The Preprocessing block prepares the data for consumption. During training, the data
passes through five consecutive layers: Reshape, RandomWidth, RandomTranslation, RandomZoom,
Resizing. However, during evaluation or production, the data only passes through the Reshape layer.
The Reshape layer reshapes the 2D tensor of size (n, 784) into (n, 28, 28, 1), n being
the number of observations per batch. The RandomWidth layer scales the image along the x-axis
by a random amount. The RandomTranslation layer translates the image to a random location.

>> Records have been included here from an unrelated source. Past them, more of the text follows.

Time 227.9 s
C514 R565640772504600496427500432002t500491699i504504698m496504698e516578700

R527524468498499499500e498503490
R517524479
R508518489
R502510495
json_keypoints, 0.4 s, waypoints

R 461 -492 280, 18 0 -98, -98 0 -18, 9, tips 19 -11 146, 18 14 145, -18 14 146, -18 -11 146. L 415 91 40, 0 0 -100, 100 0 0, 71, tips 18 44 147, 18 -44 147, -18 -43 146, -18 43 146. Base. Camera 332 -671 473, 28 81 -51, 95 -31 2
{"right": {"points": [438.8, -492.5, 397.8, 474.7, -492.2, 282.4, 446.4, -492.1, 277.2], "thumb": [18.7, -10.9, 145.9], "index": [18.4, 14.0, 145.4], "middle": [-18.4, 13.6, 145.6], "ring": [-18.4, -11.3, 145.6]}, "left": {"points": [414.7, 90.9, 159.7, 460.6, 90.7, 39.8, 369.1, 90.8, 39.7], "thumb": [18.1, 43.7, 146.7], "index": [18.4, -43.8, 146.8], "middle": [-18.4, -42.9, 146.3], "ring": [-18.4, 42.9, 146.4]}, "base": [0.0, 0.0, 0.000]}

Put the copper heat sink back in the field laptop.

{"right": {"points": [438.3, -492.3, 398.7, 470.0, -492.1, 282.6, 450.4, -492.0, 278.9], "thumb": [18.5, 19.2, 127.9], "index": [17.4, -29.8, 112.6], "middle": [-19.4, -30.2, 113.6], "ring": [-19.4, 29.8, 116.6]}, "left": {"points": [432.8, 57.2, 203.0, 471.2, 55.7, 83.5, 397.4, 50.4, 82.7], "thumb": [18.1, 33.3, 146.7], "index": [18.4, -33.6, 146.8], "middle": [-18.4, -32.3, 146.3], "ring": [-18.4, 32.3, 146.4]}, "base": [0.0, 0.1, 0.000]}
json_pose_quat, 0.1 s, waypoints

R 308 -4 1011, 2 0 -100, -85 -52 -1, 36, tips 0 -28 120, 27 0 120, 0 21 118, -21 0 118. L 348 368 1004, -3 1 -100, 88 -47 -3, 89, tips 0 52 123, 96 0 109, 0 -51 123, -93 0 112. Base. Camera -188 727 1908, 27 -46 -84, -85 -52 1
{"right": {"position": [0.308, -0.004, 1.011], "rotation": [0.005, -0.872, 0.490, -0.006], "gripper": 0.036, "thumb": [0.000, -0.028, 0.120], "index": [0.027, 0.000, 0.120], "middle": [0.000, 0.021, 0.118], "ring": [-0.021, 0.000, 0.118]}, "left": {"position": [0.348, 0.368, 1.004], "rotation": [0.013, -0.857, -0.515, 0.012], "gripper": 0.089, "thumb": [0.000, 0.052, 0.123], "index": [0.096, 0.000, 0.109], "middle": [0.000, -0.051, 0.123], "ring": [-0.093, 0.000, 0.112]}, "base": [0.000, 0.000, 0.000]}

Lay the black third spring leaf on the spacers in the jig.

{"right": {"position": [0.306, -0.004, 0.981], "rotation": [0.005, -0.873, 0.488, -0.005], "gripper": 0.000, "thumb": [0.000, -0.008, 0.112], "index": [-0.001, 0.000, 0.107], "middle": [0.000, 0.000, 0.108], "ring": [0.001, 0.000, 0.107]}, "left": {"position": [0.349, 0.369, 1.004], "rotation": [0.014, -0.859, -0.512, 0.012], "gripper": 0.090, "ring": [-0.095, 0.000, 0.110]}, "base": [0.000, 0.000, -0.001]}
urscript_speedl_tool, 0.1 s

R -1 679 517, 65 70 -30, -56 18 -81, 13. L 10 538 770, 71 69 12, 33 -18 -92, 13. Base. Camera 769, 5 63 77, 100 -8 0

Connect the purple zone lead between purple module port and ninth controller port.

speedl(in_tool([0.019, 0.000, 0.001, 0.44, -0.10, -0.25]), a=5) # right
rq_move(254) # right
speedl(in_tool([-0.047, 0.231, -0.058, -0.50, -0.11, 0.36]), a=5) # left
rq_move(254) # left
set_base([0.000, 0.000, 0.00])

The RandomZoom layer zooms the image by a random amount. The Resizing layer resizes the image
back to 28x28. The data is then sent off to be processed by the Convolutional and Singularity
Extracting chains.
The Convolutional Chain is designed to learn and detect patterns that correspond to each
digit. It, as illustrated below, is built with 11 building blocks: 3 convolutional blocks, 3
batch norm., 3 dropout layers, a global average pooling layer, and a redundant yet useful
flattening layer.
The dropout layer discards some of the connections between layers, thus countering
overfit. The batch normalization layer standardizes its inputs. The standardization of inputs
helps the model learn faster as it does not have to spend numerous iterations adjusting
each of the weights to account for extreme input values. The global average pooling layer
maps the average of each spatial feature to a category confidence map which significantly
reduces computational needs.
The flatten layer assures that all output from the chain is flattened.
The Convolutional Block is a series of sequentially connected convolutional, batch
normalization, and max-pooling layers. During the instantiation of a block, we supply arguments
upon which it generates and connects layers. Specifying the depth parameter causes the block to
generate just as many "Convolution-Batch Norm" pairs, only leaving the last convolutional layer
without a batch norm partner. If the pool argument is True, it generates a max-pooling layer of
second degree; otherwise, it increases the strides of the last convolutional layer to 2. Below
is a convolutional block with depth 2 and pooling enabled.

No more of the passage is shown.